En commençant ma garde aux urgences, je me dis que ce qu’est devenue la pédiatrie ne donne pas envie d’en faire son métier. (photo d’illustration)

SANTÉ – Je m’appelle Avril O. et depuis quelques printemps déjà, je soigne des enfants.

Sur ma “fiche d’avenir”, en CP, j’avais écrit que je voulais devenir fermière, pédiatre ou danseuse étoile. La suite de ma vie a révélé que j’avais la souplesse d’un balai et que sorties de “La petite maison dans la prairie”, les vaches me terrifiaient.

Je pense qu’à 6 ans, je savais déjà que l’enfance est une période merveilleuse que la maladie ne devrait pas abîmer, ne devrait pas voler, ne devrait pas tuer. Je crois toujours qu’être un enfant malade n’est pas être un enfant quand même, mais être un enfant surtout. D’ailleurs, entre pédiatres, on s’adresse pour avis un “enfant” plutôt qu’un “patient”.

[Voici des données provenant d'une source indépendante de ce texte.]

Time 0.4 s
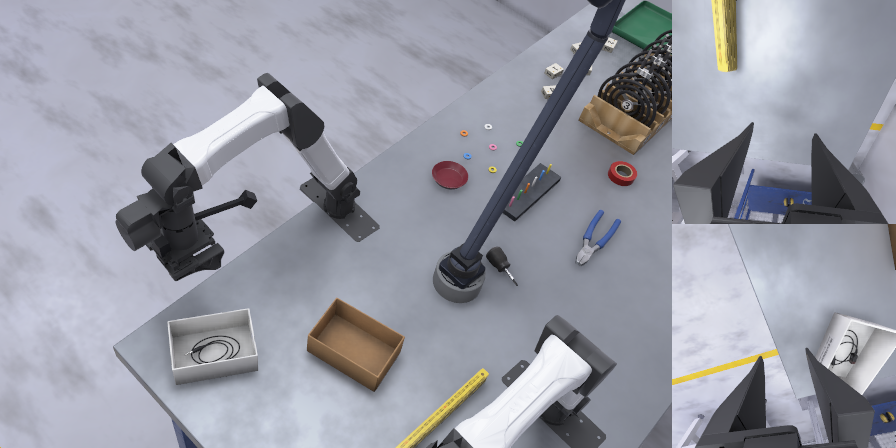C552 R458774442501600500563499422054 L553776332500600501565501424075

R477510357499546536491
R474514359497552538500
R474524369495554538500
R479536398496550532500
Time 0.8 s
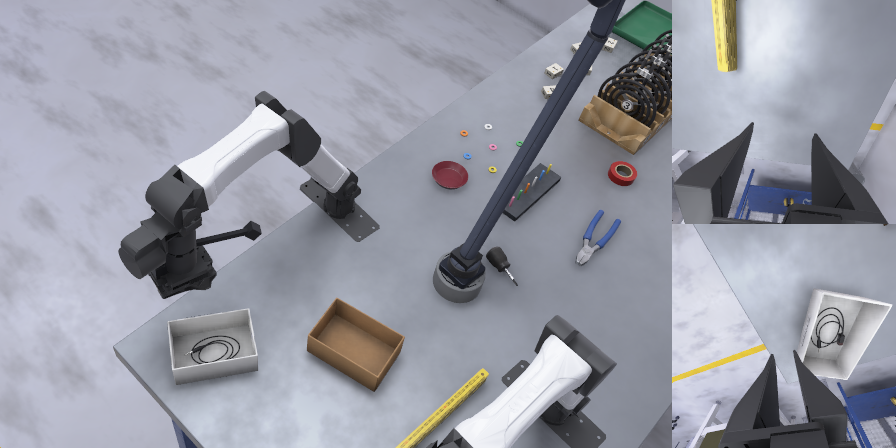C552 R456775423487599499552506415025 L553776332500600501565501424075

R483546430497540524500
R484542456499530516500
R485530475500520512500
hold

Pédiatre, plus qu’un métier

J’avais raison à 6 ans, la maladie n’empêche pas les enfants de jouer, de s’émerveiller, de s’aimer… Et d’entraîner leurs familles comme leurs soignants avec eux. Un service de pédiatrie résonne de rires et d’amitié, même quand la triste injustice de la vie ose y jouer sa partition.

À 6 ans, j’ignorais par contre que devenir pédiatre me demanderait onze ans d’études sanctionnées par deux concours difficiles et des soutenances de thèses/mémoires en série jusqu’à ma retraite, signifierait travailler 60 à 80 heures par semaine, 24 voire 36 heures d’affilée sans boire, manger ou dormir, être à 35 ans payée moins que le SMIC horaire, m’amènerait à être angoissée souvent, épuisée tout le temps, à verser beaucoup de larmes, à douter, à échouer, me donnerait l’impression de manquer ma vie privée, de sacrifier ceux que j’aime, de m’oublier en route. J’ignorais tout cela et bien plus encore, mais je doute que le comprendre m’aurait dissuadée, c’est vraiment une grande chance de pratiquer chaque jour un métier que l’on aime.

Des urgences engorgées, des médecins débordés, des secteurs désertés

Pourtant, ce soir, en commençant ma garde aux urgences, je me dis que ce qu’est devenue la pédiatrie ne donne pas envie d’en faire son métier. Ni à la grande moi, ni à la moi de 6 ans.